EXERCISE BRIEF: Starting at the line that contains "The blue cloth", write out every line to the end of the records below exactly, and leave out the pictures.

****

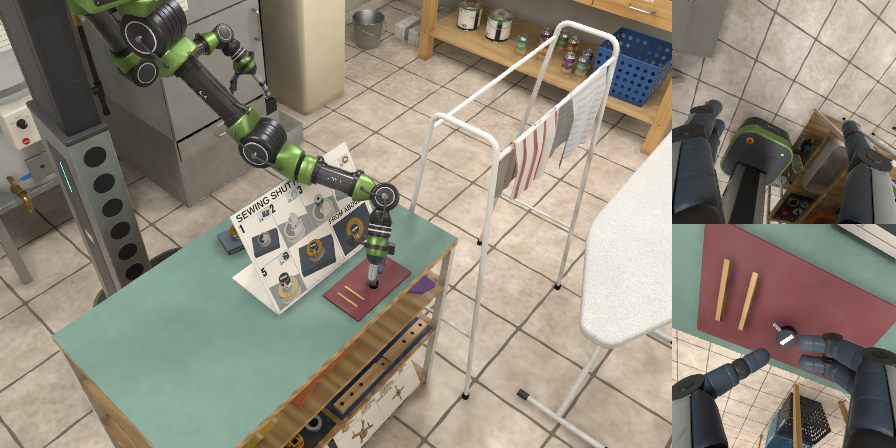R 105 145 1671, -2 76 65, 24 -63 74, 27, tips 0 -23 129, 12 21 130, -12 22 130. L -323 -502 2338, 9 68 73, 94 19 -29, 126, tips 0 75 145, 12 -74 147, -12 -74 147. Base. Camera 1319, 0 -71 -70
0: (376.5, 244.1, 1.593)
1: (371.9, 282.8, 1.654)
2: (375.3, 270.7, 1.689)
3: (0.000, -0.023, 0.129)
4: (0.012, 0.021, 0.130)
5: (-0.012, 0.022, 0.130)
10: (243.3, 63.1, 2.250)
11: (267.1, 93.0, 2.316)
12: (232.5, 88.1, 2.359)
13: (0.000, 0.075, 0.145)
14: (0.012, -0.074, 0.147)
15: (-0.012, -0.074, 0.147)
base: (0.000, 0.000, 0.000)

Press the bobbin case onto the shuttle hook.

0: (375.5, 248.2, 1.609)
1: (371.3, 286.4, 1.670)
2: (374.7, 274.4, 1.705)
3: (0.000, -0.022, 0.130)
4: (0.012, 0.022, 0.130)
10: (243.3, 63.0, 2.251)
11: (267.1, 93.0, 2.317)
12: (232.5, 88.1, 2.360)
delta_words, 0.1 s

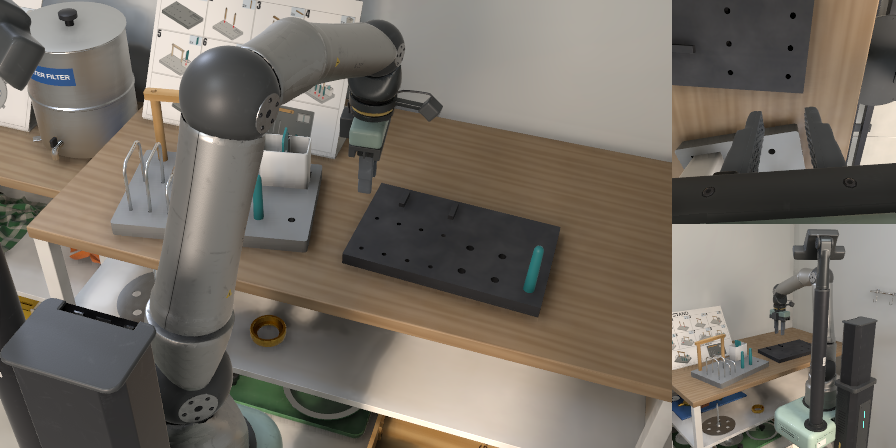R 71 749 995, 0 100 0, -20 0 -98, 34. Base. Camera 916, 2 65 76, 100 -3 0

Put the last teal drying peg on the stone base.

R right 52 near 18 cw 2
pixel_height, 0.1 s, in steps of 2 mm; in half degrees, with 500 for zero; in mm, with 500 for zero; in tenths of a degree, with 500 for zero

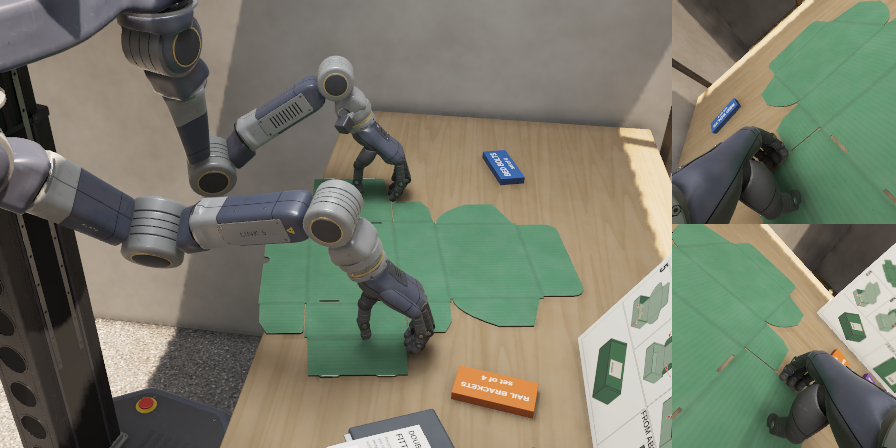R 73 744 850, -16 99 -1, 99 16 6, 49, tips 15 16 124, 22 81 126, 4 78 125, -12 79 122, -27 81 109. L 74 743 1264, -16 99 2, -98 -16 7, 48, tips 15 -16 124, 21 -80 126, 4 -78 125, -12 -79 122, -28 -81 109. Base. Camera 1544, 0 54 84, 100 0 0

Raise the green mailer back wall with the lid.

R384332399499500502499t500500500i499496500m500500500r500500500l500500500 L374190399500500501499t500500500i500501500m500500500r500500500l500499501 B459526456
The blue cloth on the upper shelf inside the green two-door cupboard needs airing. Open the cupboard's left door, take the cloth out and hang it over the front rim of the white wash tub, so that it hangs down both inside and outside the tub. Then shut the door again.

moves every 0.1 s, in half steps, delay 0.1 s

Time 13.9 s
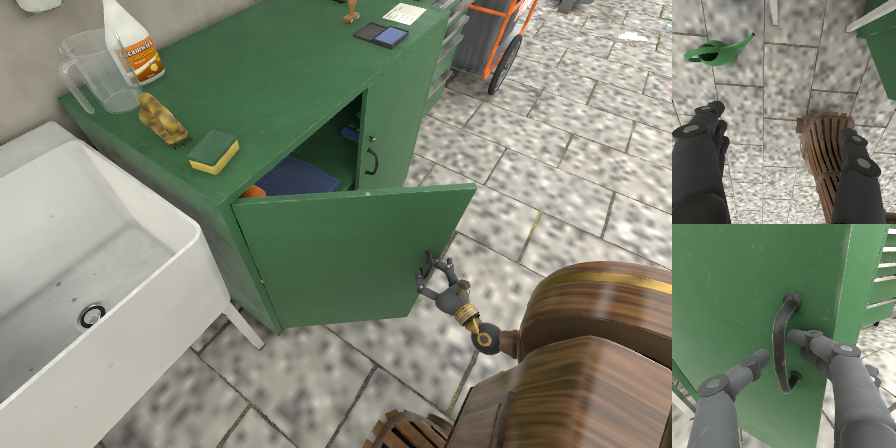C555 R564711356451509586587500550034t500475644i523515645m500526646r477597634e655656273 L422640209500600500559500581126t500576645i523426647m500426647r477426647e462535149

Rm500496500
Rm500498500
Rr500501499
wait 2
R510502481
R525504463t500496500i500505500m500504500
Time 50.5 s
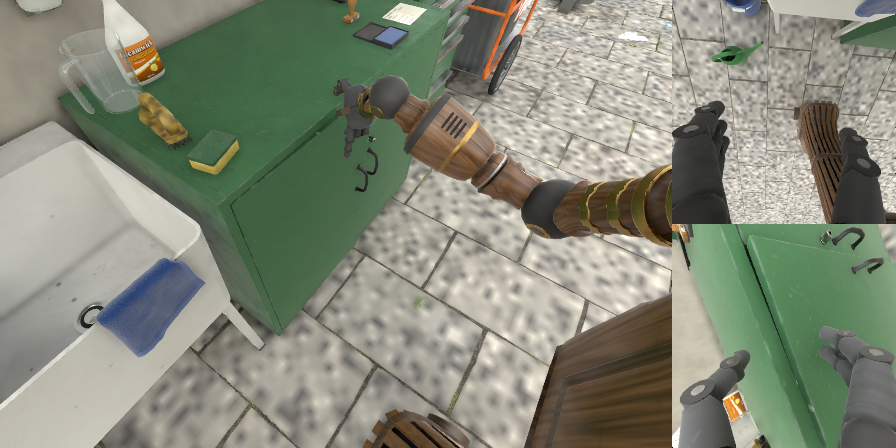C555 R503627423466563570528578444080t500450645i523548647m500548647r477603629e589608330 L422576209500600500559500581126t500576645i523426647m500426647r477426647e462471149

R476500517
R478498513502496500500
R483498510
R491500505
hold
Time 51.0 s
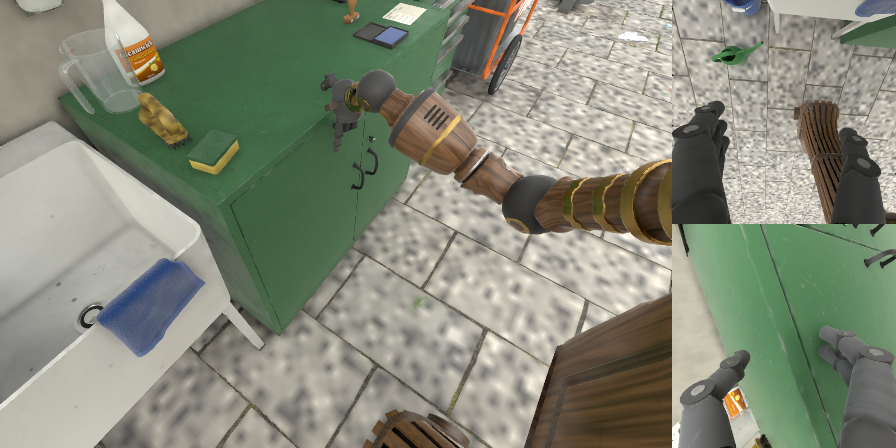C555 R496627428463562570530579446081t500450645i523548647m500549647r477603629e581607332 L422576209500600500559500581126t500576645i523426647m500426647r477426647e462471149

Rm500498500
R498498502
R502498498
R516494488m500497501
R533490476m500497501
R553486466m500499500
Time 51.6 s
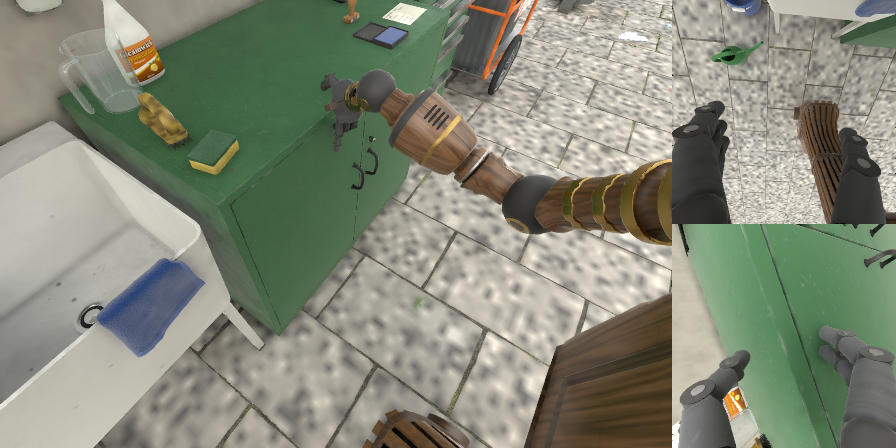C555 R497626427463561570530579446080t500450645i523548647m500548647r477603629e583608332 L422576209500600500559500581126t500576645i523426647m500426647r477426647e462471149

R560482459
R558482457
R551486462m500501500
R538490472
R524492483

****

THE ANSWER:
The blue cloth on the upper shelf inside the green two-door cupboard needs airing. Open the cupboard's left door, take the cloth out and hang it over the front rim of the white wash tub, so that it hangs down both inside and outside the tub. Then shut the door again.

moves every 0.1 s, in half steps, delay 0.1 s

Time 13.9 s
C555 R564711356451509586587500550034t500475644i523515645m500526646r477597634e655656273 L422640209500600500559500581126t500576645i523426647m500426647r477426647e462535149

Rm500496500
Rm500498500
Rr500501499
wait 2
R510502481
R525504463t500496500i500505500m500504500
Time 50.5 s
C555 R503627423466563570528578444080t500450645i523548647m500548647r477603629e589608330 L422576209500600500559500581126t500576645i523426647m500426647r477426647e462471149

R476500517
R478498513502496500500
R483498510
R491500505
hold
Time 51.0 s
C555 R496627428463562570530579446081t500450645i523548647m500549647r477603629e581607332 L422576209500600500559500581126t500576645i523426647m500426647r477426647e462471149

Rm500498500
R498498502
R502498498
R516494488m500497501
R533490476m500497501
R553486466m500499500
Time 51.6 s
C555 R497626427463561570530579446080t500450645i523548647m500548647r477603629e583608332 L422576209500600500559500581126t500576645i523426647m500426647r477426647e462471149

R560482459
R558482457
R551486462m500501500
R538490472
R524492483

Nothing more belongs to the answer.